# A Globally-Asynchronous Locally-Synchronous VLSI Circuit for the SAFER Cryptoalgorithm

T.Villiger, J.Muttersbach, H.Kaeslin, N.Felber, W.Fichtner Integrated Systems Laboratory, Swiss Federal Institute of Technology

ACiD-WG Workshop, Neuchatel, Switzerland

Funded by: Infineon Technologies, Germany Philips Semiconductors Zürich, Switzerland Commission for Technology and Innovation, Switzerland



## Outline

- GALS principle
- GALS building blocks
- Data channels
- SAFER cryptoalgorithm
- Architecture of the cryptochip
- Design flow
- Results
- Conclusion, Future work



## **GALS** Principle

- Locally-synchronous (LS) modules perform all functionality
- Data are transferred in self-timed manner between LS modules



Benefits:

- ➔ Facilitates clocking of SOCs
- ➔ Modularity enhances optimization and re-use of LS blocks
- ➔ Provides a hook for low-power operation
- → Natural inclusion of totally asynchronous modules



## The asynchronous wrapper



- Asynchronous port controllers allow for fast handshake processing
- Metastability of data is **prevented** by pausing the clock
- No extra latency (synchronizers, FIFOs. . . ) introduced
- Wrapper shall be assembled from predesigned elements



#### Pausable clock generation

- Ring oscillator for local clock generation
- Arbitration with Mutual Exclusion (ME) elements
- Programmable delayline







## **Delayline and Arbitration**

Principle of delayline using slices



- every slice can bypass rest of delayline
- delay adjustable over a wide range
- small delay increment ( $\approx$  350ps per slice with 0.25 $\mu m$  technology)
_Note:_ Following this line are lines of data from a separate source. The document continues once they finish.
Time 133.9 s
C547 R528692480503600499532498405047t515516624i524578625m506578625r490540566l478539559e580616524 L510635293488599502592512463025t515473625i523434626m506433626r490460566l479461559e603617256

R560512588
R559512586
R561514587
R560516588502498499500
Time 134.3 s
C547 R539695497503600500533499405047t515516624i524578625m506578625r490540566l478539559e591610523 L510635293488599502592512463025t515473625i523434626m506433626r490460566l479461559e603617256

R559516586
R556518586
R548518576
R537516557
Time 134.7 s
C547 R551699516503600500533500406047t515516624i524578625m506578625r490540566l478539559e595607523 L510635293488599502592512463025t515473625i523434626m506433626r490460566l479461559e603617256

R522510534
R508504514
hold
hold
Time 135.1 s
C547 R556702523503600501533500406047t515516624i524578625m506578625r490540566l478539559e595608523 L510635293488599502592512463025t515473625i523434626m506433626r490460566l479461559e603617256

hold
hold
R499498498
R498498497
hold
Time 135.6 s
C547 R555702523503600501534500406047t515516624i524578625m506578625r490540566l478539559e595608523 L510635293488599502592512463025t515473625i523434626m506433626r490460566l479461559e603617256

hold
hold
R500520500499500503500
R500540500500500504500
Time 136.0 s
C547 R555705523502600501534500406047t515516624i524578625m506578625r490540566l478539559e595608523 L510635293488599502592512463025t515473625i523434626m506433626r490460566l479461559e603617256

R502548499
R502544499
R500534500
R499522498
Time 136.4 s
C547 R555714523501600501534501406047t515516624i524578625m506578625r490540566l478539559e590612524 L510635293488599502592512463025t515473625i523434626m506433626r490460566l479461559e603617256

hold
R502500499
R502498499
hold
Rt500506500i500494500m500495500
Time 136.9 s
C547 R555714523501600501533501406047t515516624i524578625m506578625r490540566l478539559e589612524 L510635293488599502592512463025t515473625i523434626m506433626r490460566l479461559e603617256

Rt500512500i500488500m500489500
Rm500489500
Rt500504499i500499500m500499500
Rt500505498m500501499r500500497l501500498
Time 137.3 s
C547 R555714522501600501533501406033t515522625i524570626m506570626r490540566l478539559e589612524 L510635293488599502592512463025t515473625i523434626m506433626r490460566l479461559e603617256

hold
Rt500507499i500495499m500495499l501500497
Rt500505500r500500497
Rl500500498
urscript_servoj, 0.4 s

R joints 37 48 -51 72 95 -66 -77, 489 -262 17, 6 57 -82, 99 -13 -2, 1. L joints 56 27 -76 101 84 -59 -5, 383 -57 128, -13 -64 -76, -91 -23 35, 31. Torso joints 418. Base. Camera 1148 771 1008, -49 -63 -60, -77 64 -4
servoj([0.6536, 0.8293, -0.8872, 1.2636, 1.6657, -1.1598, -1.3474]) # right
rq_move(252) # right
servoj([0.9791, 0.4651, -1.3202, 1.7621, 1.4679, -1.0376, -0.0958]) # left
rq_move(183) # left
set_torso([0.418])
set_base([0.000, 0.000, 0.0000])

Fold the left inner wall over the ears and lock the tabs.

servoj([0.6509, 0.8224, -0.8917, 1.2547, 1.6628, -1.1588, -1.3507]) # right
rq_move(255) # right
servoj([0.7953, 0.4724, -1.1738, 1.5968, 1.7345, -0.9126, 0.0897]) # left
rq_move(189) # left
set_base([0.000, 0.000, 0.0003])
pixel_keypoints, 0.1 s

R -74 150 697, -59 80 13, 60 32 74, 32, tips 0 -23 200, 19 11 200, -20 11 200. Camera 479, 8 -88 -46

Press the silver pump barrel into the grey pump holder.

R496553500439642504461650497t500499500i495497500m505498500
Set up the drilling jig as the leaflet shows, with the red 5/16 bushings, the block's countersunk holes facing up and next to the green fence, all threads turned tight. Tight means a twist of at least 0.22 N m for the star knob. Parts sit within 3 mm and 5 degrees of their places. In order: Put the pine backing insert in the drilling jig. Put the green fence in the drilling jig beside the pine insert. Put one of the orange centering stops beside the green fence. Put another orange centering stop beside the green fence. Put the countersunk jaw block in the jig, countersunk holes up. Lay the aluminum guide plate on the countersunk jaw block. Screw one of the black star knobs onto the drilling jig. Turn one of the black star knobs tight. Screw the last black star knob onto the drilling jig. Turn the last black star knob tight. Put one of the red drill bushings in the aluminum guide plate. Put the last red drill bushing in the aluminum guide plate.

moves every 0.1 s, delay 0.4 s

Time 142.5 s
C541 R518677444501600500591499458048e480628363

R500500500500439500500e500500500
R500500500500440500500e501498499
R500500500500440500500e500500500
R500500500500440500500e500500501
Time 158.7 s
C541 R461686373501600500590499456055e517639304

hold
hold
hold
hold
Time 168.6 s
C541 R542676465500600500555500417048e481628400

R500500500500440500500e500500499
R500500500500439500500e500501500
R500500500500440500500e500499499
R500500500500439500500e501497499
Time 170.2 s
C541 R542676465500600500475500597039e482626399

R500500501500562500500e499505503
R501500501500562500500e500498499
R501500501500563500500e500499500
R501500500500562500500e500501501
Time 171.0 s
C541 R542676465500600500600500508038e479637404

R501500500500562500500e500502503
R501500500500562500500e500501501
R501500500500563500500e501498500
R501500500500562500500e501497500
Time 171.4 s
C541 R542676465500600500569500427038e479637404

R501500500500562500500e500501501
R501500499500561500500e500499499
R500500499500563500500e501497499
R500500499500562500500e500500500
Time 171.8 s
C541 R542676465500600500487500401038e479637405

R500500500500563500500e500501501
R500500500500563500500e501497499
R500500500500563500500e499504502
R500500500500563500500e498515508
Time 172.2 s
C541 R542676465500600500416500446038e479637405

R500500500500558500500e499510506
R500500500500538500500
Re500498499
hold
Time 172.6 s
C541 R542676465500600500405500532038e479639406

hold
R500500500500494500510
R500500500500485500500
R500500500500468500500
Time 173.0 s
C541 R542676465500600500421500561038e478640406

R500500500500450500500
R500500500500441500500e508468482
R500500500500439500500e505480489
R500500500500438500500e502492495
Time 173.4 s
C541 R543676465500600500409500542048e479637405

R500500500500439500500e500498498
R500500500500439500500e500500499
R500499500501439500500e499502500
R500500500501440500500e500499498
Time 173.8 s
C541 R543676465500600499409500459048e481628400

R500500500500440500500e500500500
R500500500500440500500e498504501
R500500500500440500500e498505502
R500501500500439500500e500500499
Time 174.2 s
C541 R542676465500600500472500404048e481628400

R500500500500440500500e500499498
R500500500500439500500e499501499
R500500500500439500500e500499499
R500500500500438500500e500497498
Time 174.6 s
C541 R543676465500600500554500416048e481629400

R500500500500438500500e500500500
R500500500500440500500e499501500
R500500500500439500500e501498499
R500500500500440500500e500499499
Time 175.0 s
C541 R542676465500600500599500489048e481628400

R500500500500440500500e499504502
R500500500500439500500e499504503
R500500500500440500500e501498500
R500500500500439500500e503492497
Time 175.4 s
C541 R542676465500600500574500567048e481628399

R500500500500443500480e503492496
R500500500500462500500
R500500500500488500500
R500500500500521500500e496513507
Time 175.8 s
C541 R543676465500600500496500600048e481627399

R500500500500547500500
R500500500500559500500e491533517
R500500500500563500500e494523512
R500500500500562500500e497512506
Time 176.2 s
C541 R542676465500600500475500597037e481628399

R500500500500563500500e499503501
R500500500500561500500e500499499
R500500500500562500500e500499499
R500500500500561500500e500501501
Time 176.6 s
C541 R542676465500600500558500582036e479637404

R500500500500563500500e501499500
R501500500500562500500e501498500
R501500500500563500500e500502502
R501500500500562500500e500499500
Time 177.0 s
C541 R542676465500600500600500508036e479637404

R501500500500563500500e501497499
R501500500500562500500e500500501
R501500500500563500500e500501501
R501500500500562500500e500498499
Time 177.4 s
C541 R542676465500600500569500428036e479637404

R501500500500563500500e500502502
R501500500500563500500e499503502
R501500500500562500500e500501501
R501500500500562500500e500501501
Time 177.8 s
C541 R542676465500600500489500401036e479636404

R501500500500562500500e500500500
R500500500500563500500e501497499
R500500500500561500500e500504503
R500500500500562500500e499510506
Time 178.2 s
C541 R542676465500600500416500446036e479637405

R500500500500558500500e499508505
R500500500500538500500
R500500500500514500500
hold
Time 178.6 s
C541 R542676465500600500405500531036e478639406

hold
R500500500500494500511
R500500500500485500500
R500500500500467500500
#### Multiple Arbitration block



- safely arbitrates between incoming requests and rising edges on rclk
- row of mutual exclusion elements
- scales linearly to multiple ports



## **GALS** building blocks

- Port controller responsible for managing all data transfers
- Each unit is captured by a structural VHDL description
- Asynchronous port controllers achieve cycle times less than 350ps
- A **Poll-type** ports ask for clock stretching only to prevent metastability and ensure data correctness: "proceed while waiting"
- **Demand-type** ports also ensure data integrity but stop the local clock as soon as they are enabled: "sleep while waiting"
- **ROM (LUT) port:** Interface at the ROM port is just a fake delay between *Rp* and *Ap* matching the data delay
- **RAM access:** Essentially a Demand-Out port with bidirectional data transfer (two data vectors in opposite direction controlled by a common handshake pair)



## **D-input port**



- Performs 2-phase to 4-phase conversion
- Transfer acknowledge (Ta) indicates successful transfer
- 3D-tools available for synthesis (by K.Y. Yun)



## D-input port (cont.)

Synthesis results

 $Ri = Rp Ri + \overline{Den} Z0 + Den \overline{Ap} \overline{Z0}$ Ap = Rp Ai + Ai Ap $Z0 = \overline{Rp} Z0 + \overline{Ai} Z0 + Den \overline{Rp} Ap$ 



2-level AND-OR Implementation

Compact, fast and hazard-free implementation of async FSM



#### Data transfer mechanism





- The transfer channels all work with rendezvous scheme
- Push channels only, but pull channels would also be possible
- Data latches needed due to undetermined clock relation between the modules



### Data channel simulation



P-out to D-in channel:

- Clock stretching infrequent for P-ports
- Fast transfer processing
- Local clocks restart in phase with data



## SAFER cryptoalgorithm



- Secret-key iterated block cipher
- Encryption and decryption slightly different
- Byte oriented: blocks of 8 bytes
- Recommended number of rounds 10 to 12
- Additional input/output transformation
- Comes with variable key lengths (Implemented version: SK-128)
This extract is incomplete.